Fig.1 Simulated plots describing the relationships between δB1, δS2 and δT1VFA. (a) shows that for all relevant (B1,T1) values, the δT1VFA vs δB1 curves are still relatively consistent given a constant |δS2|>0 (small spread of same-coloured curves) so to a good approximation, we expect constant δT1VFA for constant values of δB1 and δS2. (b) shows the effect on the curves when Gaussian distributed noise with standard deviation=σ=S1/SNR, is added to S1 and S2. The independence of the curves on (B1,T1) values is compromised by noise as shown by the increased spread of equal-coloured curves for SNR=15 and 8.

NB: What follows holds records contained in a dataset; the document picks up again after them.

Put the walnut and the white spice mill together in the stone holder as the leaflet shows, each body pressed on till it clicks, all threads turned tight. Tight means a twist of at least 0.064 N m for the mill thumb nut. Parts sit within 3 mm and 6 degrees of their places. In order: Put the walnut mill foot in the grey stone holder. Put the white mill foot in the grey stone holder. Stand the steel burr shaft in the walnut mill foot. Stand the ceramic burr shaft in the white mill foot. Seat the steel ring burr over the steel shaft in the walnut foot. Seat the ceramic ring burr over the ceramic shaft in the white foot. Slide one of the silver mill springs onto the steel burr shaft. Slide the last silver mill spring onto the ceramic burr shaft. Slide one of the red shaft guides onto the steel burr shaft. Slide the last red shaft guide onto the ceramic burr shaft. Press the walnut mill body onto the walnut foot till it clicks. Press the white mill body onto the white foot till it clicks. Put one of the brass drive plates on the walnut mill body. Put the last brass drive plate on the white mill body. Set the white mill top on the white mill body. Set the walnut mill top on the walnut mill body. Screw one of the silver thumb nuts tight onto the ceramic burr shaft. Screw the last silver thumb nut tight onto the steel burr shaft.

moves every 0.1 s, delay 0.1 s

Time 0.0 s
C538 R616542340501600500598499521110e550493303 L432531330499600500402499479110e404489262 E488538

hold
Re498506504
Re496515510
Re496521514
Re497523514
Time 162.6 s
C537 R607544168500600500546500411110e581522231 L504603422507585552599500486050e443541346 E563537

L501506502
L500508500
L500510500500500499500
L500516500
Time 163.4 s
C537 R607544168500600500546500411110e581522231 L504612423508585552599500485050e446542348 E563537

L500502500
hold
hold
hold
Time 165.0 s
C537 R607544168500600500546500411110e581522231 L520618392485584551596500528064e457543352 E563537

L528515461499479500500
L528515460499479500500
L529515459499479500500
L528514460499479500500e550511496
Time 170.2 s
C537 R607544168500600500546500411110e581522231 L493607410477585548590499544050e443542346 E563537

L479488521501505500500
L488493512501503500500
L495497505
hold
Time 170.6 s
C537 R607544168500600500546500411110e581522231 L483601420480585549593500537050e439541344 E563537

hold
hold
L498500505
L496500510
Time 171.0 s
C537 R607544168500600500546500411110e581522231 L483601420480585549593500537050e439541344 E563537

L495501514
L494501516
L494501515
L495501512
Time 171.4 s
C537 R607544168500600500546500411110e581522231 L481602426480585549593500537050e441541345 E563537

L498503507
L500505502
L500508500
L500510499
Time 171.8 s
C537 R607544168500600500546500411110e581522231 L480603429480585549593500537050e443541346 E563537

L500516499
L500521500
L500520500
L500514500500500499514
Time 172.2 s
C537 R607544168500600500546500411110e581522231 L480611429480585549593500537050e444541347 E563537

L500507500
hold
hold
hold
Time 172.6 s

Fig.2 Results from repeated measurements in the phantom. Signal from each scan is averaged within the central slice ROIs shown in (a). Temporal average (AVE) and standard deviation (STD) are plotted in (a) across φ. Temporal STD of average signal within an ROI varies little across φ: it is not a good measure of poor spoiling. Signal bias is large for φ=119°-121° as expected 10. In (b), sample images: AVE, CV and Ratio of AVE (normalized to φ=50.2°), show that poor spoiling can lead to signal instability (increased CV) and nonuniform signal bias (Ratio of AVE) (at φ=119° and 121°).

Fig.3 Sample stability results for one volunteer. (a) shows AVE and STD maps for repeat measurements at φ=50° and 115.4°. To measure the effect over the whole brain, STD values were summed per slice. Slice-wise STD are plotted in (b). Whole brain total(STD) was used to score the seed values. For S1, both values are stable. For S2, φ=50° is more stable (smaller score). The same results were obtained on the other two subjects. (c) shows that the Ratio of AVE(S2) across φ gives Gaussian distributed values centered around 1, suggesting δS2 is constant and equal for both φ values.

Fig.4 Results of signal bias measurements on one volunteer. (a) shows normalized S2 images for all φ. The images are single S2 measurements normalized by the temporal AVE(S2) obtained at either φ=50° (top) or φ=115.4°(bottom). Histograms of whole brain normalized S2 values (black lines) are shown with Gaussian fits (red) and peak values. Images for φtested < 118.0° look uniform. Histograms show constant whole brain δS2, to within experimental error, with small bias variations given by shifting peaks. (b) shows that for φtested < 118.0°, S1 and S2 are stable and consistent within structure. Results were similar for other volunteers.


Fig.5 Results for obtaining the scaling factor in vivo. T1 maps for two volunteers are shown. Optimal φ=50° was used (better stability of S2) for the FSPGR scans. Histograms for T1VFA (whole brain) and T1IR (single slice) are superimposed and WM peaks are identified. T1VFA errors can be computed as: δT1VFA=T1VFA(WM)/T1IR(WM). δT1VFA was computed for all subjects and very close agreement was obtained: AVE(δT1VFA) ± STD(δT1VFA) = 1.328±0.022. This yielded: ξ=1/AVE(δT1VFA)=1/1.328=0.753. Histograms and images of T1VFA scaled (i.e., ξ·T1VFA) show very good agreement with T1IR values and thus validate the simple scaling factor calibration for this data.